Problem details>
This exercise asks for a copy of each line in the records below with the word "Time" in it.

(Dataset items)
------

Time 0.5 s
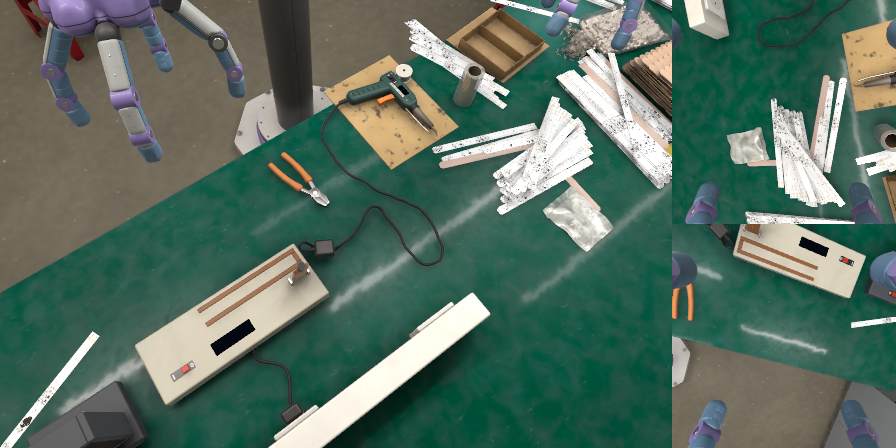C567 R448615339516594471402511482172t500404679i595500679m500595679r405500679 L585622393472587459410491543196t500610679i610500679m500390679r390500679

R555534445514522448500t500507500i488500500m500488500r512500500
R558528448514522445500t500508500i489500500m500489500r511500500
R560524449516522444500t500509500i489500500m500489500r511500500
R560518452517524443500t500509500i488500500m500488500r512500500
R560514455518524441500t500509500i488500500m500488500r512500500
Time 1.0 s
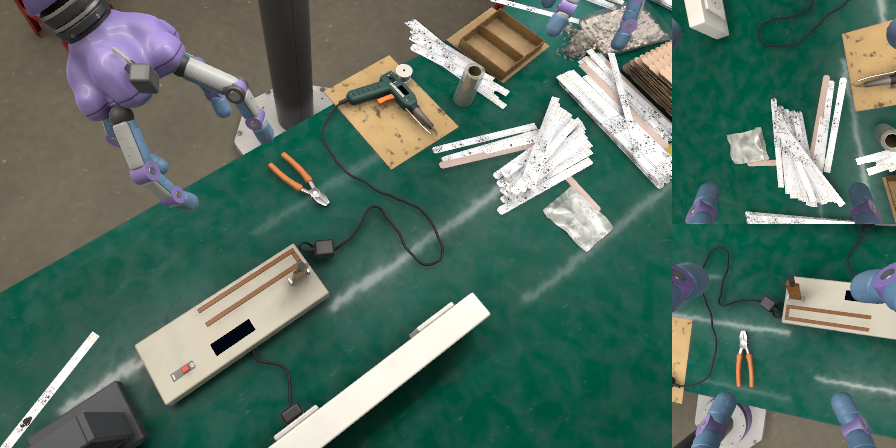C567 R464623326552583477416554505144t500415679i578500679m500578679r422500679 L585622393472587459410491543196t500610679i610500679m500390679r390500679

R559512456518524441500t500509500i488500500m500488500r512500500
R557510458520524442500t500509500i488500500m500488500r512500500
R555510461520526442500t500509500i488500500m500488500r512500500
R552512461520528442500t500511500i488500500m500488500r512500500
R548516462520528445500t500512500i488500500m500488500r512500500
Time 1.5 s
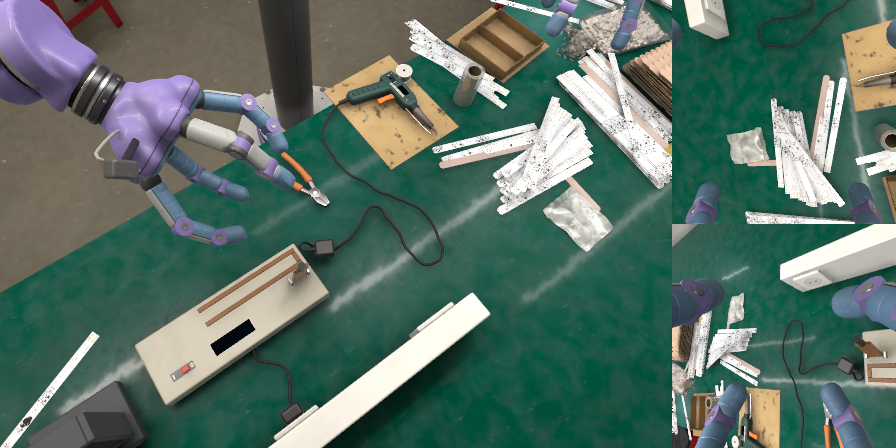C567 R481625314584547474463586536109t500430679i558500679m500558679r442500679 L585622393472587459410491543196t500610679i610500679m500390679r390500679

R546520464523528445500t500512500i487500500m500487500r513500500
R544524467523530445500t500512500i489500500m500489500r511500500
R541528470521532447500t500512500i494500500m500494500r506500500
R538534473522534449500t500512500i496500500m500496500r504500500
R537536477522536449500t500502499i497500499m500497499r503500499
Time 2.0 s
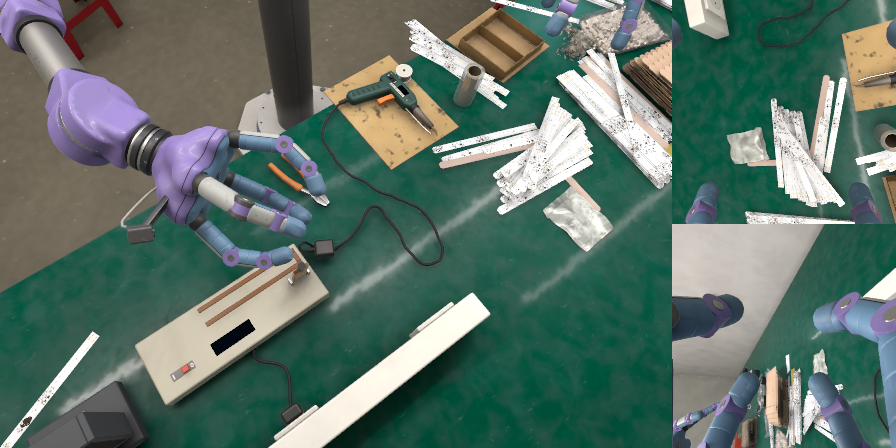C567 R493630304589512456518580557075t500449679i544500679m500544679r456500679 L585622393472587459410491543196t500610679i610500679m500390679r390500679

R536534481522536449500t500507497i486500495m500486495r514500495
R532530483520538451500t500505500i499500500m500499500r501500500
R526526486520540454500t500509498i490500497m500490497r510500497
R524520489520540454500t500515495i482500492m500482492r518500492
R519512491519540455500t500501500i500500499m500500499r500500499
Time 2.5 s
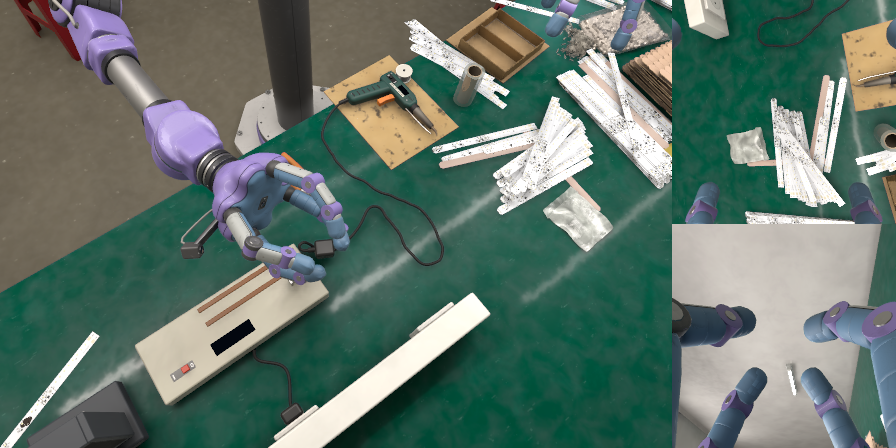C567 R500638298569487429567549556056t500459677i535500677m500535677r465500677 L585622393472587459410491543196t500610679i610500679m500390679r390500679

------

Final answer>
Time 0.5 s
Time 1.0 s
Time 1.5 s
Time 2.0 s
Time 2.5 s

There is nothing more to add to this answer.